Week 9: Exercises

1. Hash Removal

In the lecture we saw this hash table implementation:

class HashSet:
    def __init__(self, num_buckets):
        # each array element is the head of a linked list of Nodes
        self.a = num_buckets * [None]

    def contains(self, x):
        i = hash(x) % len(self.a)     # hash bucket index
        p = self.a[i]
        while p != None:
            if p.val == x:
                return True
            p = p.next
        return False

    def add(self, x):
        if not self.contains(x):
            i = hash(x) % len(self.a)
            self.a[i] = Node(x, self.a[i])   # prepend to hash chain

Add a method remove(self, x) that will delete a value x from a hash table if it is present.

2. Hash Dictionary

Write a class HashDictionary that implements a dictionary using a hash table with a fixed number of buckets. The number of buckets should be a constructor argument. The class should support these methods:

d.set(key, value)
Add a new (key, value) pair, or update an existing key if present.
d.remove_key(key)
Remove a key and its associated value.
d.lookup(key)
Look up a key and return its associated value, or None if absent.

3. Resizable Hashing

Modify the class HashSet from the lecture so that the number of buckets expands dynamically, as we discussed in the lecture. The constructor should take an initial number of buckets plus a load factor limit. Whenever the load factor exceeds the limit, the add() method should expand the table, doubling the number of buckets.

4. Bucket Arrays

In a hash table, we could store the contents of each hash bucket using a dynamic array (i.e. a Python list) rather than a linked list.
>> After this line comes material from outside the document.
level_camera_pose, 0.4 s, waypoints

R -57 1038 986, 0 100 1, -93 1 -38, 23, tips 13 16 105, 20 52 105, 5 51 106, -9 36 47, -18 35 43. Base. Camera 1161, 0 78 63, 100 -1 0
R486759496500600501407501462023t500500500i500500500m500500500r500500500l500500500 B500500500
Write a class HashArraySet that is like the class HashSet from the lecture, but uses dynamic arrays in this fashion. Now compare the performance of HashSet and HashArraySet: with each class, create a hash table with 1000 buckets, insert 100,000 random values, then look up each of the random values in turn to check that it is in the table.

5. Hash Chain Lengths

Write a program that reads an integer N and simulates inserting (100 · N) values into a hash table with N buckets using separate chaining, assuming that hash values will be distributed randomly. The program should print the lengths of the longest and shortest chains. (You do not need to use an actual hash table implementation in solving this exercise.)

6. Empty Buckets

Suppose that we insert N values into a hash table with N buckets. What fraction of the buckets do we expect will be empty? Assume that N is a large number.

7. Random Queue

We'd like to implement a data structure RandomQueue with the following interface:

All operations should be fast, i.e. not run in linear time. How can we implement this structure?

8. Heap Insertion

A binary min-heap is initially empty. We call its insert() operation N times to add N distinct integers to the heap. How long will this take in the worst case? In the best case? What sequences of values will result in the worst-case or best-case behavior?

9. Sorted Heap

  1. Consider a sorted array. Must it be a valid min-heap?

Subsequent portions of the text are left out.